On a ThreadRipper 1920X, one model takes ~65 minutes to train. Each model is a LightGBM model with 50,000 trees. As the training process involves randomness, averaging different models (hence different draws of the model) improves the results1. In the final part of the challenge, we just trained models in the limited time we had left, and averaged them.
number of model(s) averaged | RMSE on the final_submission_set [kg] | seed(s) | submission version |
---|---|---|---|
1 | 1,612.41 | 0 | 20 |
10 | 1,564.09 | 0 to 9 | 21 |
20 | 1,561.63 | 0 to 19 | 25 |
We could not reproduce the exact same result in the table above for at least two reasons:
- The METARs files from mesonet https://mesonet.agron.iastate.edu/ASOS/ got updated, in a two weeks timespan, we experienced that one station's location was updated.
- The results above were obtained with
deterministic=False
(default value for this parameter) which does not guarantee that one obtain the same result when re-running the exact same code on the same data.

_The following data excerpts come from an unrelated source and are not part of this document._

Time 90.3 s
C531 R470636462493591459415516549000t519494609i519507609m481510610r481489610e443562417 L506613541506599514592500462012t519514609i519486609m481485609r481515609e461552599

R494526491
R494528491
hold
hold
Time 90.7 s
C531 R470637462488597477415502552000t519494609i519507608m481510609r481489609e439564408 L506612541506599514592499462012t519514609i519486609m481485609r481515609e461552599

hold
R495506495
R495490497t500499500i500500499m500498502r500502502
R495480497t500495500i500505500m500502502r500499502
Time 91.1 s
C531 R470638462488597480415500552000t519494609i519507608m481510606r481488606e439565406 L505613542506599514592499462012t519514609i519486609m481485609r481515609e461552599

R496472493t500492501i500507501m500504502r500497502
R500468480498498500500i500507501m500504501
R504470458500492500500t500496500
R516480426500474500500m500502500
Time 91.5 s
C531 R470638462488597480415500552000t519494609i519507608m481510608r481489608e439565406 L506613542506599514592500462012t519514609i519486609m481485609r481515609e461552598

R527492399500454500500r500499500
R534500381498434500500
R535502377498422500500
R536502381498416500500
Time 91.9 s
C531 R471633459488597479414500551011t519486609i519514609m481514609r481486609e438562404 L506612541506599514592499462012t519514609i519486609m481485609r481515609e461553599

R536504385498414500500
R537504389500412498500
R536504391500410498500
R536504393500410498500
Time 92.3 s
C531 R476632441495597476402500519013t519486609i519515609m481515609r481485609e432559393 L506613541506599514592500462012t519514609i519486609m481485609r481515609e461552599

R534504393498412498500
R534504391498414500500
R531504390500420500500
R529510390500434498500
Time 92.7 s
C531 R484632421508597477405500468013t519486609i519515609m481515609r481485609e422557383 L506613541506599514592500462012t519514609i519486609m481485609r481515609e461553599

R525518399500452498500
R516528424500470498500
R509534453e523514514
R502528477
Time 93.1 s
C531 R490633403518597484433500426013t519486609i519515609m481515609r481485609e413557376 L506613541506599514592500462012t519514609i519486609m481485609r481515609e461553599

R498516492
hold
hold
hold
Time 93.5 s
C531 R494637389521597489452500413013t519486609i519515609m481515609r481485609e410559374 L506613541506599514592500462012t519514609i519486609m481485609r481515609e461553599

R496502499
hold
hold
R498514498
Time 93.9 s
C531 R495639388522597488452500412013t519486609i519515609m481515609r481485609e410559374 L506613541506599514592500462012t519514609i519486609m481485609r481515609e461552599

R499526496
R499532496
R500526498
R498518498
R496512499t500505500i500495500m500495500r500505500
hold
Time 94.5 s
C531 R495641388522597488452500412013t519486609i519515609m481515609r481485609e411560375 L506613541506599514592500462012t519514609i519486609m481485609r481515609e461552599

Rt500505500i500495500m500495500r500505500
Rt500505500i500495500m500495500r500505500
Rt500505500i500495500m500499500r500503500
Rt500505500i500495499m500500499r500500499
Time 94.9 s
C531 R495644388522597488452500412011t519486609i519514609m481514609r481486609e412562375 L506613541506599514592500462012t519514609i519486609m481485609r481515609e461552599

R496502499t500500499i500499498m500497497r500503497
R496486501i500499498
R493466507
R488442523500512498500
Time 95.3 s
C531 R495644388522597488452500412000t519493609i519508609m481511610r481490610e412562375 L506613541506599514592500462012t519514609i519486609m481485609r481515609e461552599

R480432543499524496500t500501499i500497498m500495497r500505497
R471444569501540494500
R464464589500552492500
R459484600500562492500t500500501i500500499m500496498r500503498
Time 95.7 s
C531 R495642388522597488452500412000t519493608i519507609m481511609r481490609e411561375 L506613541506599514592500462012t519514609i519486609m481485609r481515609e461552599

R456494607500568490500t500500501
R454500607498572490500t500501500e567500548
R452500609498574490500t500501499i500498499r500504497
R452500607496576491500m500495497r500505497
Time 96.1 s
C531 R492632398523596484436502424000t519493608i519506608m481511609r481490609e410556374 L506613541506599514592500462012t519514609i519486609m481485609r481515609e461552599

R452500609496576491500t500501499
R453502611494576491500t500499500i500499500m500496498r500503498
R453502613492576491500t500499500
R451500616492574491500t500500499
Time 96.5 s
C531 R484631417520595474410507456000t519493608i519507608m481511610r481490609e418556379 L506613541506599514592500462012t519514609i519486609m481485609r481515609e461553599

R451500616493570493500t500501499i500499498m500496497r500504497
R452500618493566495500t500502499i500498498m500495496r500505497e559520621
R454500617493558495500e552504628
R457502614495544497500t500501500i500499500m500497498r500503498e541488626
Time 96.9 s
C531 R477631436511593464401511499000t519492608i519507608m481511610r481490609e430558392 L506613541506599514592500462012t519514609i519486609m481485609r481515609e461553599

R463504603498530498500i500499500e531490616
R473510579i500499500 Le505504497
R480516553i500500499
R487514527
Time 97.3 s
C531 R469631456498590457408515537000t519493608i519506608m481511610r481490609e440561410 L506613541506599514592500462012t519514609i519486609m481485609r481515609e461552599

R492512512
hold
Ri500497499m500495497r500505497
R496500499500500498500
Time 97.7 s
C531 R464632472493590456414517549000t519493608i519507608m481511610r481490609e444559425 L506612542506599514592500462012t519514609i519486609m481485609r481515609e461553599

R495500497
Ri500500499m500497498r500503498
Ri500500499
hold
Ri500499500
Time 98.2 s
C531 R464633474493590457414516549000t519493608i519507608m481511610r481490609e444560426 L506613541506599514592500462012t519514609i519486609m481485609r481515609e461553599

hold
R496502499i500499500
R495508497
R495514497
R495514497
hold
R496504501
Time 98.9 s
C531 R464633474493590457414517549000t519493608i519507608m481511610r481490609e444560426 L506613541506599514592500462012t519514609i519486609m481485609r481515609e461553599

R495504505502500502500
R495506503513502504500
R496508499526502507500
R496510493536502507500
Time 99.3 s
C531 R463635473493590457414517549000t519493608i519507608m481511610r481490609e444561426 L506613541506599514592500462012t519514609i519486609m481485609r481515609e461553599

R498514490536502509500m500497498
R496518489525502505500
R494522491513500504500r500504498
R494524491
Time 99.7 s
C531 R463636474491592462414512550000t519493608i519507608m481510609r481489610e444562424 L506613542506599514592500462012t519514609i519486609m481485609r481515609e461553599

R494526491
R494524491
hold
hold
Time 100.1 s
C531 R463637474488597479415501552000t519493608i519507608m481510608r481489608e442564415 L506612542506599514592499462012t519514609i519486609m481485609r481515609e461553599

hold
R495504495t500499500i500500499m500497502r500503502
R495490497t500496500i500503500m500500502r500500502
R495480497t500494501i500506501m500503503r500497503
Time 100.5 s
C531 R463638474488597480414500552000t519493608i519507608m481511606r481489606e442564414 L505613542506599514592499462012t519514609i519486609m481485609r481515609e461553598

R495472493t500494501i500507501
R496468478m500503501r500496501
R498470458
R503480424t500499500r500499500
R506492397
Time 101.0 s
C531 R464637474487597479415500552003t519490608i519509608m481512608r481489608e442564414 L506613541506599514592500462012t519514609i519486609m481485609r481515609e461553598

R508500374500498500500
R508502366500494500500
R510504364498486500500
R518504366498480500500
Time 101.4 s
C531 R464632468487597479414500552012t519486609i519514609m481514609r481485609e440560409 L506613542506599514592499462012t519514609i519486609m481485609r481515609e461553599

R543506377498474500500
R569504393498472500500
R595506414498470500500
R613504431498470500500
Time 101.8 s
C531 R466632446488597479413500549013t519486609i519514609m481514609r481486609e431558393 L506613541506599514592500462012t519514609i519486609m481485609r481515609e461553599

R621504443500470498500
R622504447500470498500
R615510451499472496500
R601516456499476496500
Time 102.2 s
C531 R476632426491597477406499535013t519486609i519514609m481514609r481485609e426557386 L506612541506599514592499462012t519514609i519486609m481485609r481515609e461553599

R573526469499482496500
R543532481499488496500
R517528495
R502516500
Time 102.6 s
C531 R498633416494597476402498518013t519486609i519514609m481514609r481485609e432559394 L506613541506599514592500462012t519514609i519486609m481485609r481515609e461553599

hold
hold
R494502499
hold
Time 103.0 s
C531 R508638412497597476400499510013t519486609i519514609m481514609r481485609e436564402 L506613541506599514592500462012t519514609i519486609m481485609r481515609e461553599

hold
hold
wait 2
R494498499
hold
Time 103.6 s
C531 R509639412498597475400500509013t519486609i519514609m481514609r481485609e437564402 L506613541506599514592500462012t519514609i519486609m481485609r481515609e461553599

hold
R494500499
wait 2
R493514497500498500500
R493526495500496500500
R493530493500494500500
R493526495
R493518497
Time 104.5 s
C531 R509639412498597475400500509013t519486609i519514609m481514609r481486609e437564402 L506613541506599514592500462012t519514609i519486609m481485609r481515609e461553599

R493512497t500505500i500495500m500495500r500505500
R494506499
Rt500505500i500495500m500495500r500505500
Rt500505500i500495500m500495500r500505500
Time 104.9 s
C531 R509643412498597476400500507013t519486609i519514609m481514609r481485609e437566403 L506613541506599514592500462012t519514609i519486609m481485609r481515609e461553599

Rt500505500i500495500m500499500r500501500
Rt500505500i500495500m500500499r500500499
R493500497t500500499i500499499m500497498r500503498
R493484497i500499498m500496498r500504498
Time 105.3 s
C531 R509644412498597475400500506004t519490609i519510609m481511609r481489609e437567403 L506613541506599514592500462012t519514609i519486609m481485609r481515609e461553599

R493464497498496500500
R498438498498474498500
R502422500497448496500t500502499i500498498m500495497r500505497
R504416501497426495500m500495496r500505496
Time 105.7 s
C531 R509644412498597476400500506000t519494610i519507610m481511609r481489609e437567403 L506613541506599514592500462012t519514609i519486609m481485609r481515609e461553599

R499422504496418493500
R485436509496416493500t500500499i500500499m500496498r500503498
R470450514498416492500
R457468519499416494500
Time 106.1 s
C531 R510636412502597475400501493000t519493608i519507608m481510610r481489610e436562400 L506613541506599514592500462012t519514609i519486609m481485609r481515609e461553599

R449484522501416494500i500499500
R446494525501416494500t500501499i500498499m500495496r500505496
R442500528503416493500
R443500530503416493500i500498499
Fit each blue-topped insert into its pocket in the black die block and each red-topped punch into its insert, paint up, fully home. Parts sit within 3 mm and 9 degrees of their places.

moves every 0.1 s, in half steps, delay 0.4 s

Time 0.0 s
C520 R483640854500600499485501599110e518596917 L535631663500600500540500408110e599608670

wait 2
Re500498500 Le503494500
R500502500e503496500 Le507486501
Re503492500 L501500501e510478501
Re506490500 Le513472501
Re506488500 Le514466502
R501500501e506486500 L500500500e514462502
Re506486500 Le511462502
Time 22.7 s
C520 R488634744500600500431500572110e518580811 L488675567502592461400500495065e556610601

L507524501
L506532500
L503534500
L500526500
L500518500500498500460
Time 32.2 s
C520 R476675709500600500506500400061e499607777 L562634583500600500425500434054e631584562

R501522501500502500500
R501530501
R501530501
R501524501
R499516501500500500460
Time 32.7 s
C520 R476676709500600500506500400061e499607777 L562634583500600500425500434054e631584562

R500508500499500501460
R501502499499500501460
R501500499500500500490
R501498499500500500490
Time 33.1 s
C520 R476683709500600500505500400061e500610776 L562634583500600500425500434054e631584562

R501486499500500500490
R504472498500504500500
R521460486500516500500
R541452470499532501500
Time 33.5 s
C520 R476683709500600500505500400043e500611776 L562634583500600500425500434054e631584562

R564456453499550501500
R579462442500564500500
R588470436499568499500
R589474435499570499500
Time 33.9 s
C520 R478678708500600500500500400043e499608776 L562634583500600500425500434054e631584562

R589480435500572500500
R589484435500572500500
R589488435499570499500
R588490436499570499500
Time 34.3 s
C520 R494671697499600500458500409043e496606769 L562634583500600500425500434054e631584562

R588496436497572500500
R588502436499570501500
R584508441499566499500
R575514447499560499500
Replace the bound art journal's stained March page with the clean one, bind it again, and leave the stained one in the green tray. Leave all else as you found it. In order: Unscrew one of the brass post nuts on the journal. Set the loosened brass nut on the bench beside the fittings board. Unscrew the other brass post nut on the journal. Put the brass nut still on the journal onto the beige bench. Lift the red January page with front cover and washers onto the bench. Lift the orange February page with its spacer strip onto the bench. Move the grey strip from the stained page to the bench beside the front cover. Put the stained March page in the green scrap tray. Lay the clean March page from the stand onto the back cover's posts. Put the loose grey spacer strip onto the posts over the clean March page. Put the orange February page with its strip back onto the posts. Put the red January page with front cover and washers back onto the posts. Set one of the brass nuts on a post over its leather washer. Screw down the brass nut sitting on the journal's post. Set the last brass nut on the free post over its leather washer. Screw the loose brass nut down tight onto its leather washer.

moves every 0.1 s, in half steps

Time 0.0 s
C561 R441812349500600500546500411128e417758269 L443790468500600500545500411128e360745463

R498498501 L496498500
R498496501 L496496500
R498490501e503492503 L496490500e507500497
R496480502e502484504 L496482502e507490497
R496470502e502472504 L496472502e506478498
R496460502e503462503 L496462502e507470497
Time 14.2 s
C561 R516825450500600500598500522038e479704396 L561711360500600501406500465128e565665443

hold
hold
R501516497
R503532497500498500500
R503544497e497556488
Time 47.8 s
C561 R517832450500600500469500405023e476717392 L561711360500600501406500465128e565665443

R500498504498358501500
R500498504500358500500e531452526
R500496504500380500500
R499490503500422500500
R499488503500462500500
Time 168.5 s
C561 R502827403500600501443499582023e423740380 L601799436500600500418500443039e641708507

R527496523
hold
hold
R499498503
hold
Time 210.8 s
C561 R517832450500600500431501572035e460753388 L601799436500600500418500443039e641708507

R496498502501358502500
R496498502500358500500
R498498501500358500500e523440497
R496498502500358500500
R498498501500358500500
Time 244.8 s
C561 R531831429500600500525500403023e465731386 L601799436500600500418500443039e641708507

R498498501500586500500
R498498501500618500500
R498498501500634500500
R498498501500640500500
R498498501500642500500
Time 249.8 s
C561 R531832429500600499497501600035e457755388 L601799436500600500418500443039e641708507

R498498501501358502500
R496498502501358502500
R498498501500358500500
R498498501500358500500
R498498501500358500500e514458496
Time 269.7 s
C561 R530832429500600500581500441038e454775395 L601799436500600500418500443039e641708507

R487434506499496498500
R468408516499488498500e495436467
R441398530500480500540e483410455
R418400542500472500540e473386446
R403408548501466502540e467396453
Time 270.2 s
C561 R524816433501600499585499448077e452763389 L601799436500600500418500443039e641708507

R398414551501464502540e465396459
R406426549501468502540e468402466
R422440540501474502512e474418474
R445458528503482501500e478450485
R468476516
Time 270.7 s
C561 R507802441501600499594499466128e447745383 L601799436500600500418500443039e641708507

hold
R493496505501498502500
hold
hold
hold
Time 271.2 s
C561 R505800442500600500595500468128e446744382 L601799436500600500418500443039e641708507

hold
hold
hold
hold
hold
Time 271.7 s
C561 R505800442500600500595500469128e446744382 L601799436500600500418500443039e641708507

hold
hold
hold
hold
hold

The first issue was solved by archiving the METARs. The second issue
is "kind of" solved as setting deterministic=True
guarantee same
results when re-running but only on the same "system", see
https://lightgbm.readthedocs.io/en/latest/Parameters.html#deterministic
On my system I got this table below with the code on this
repository.
number of model(s) averaged | RMSE on the final_submission_set [kg] | seed(s) | submission version |
---|---|---|---|
1 | 1,611.72 | 0 | 26 |
10 | 1,564.17 | 0 to 9 | 27 |
20 | 1,561.48 | 0 to 19 | 28 |
First setup your environment using the environment.yml
file and edit the variable FOLDER_DATA
in the CONFIG
file, then just run the command below. Please be aware that it might take some time. To reduce this time depending on your computer you might want to use the option -j
of make
. For instance, make -j4 cleantrajectories
, will launch 4 processes in parallel. In this whole project, each process takes no more than approximately 20GB of RAM. The only process that takes more is the training but this training phase does not use the -j
of the make
to run in parallel.
make download && make cleantrajectories && make features && make submissions
In this Section you will find technical aspects and motivations for the code in this repository.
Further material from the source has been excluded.